Masa hidup Sunan Kalijaga diperkirakan mencapai lebih dari 1…

Sejarah Perang Paderi 1821-1837

Secara garis besar Perang Paderi meletus di Minangkabau antara sejak tahun 1821 hingga 1837. Kaum Paderi dipimpin Tuanku Imam Bonjol melawan penjajah Hindia Belanda.
Gerakan Paderi menentang perbuatan-perbuatan yang marak waktu itu di masyarakat Minang, seperti perjudian, penyabungan ayam, penggunaan madat (opium), minuman keras, tembakau, sirih, juga aspek hukum adat matriarkat mengenai warisan dan umumnya pelaksanaan longgar kewajiban ritual formal agama Islam.
Perang ini dipicu oleh perpecahan antara kaum Paderi pimpinan Datuk Bandaro dan Kaum Adat pimpinan Datuk Sati. Pihak Belanda kemudian membantu kaum adat menindas kaum Padri. Datuk Bandaro kemudian diganti Tuanku Imam Bonjol.
Perang melawan Belanda baru berhenti tahun 1838 setelah seluruh bumi Minang ditawan oleh Belanda dan setahun sebelumnya, 1837, Imam Bonjol ditangkap.
Meskipun secara resmi Perang Paderi berakhir pada tahun kejatuhan benteng Bonjol, tetapi benteng terakhir Paderi, Dalu-Dalu, di bawah pimpinan…

Biografi Ahmad Yani

Jenderal TNI Anumerta AChmad Yani (Purworejo, 19 Juni 1922]]-Lubang Buaya, Jakarta, 1 Oktober 1965) adalah seorang pahlawan nasional Indonesia.
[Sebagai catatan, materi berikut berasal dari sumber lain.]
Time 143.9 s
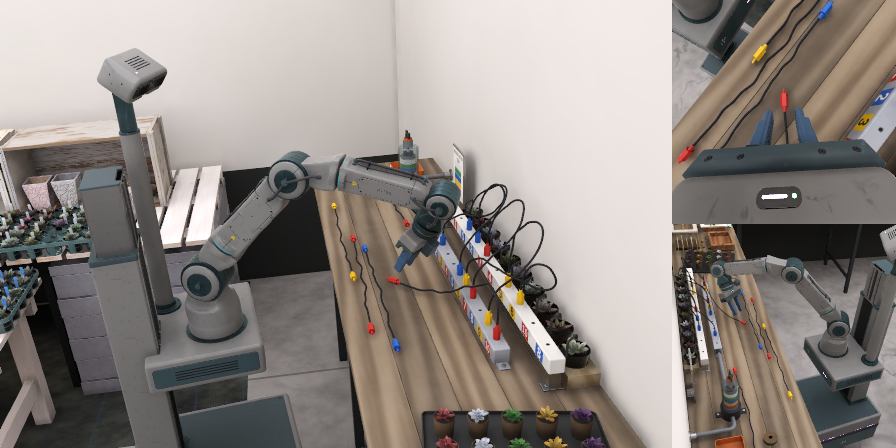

Pendidikan formal diawalinya di HIS (setingkat Sekolah Dasar) Bogor, yang diselesaikannya pada tahun 1935. Kemudian ia melanjutkan sekolahnya ke MULO (setingkat Sekolah Menegah Pertama) kelas B Afd. Bogor. Dari sana ia tamat pada tahun 1938, selanjutnya ia masuk ke AMS (setingkat Sekolah Menengah Umum) bagian B Afd. Jakarta. Sekolah ini dijalaninya hanya sampai kelas dua, sehubungan dengan adanya milisi yang diumumkan oleh Pemerintah Hindia Belanda.


Achmad Yani kemudian mengikuti pendidikan militer pada Dinas Topografi Militer di Malang dan secara lebih intensif di Bogor. Dari sana ia mengawali karir militernya dengan pangkat Sersan. Kemudian setelah tahun 1942 yakni setelah pendudukan Jepang di Indonesia, ia juga mengikuti pendidikan Heiho di Magelang dan selanjutnya masuk tentara Pembela Tanah Air (PETA) di Bogor.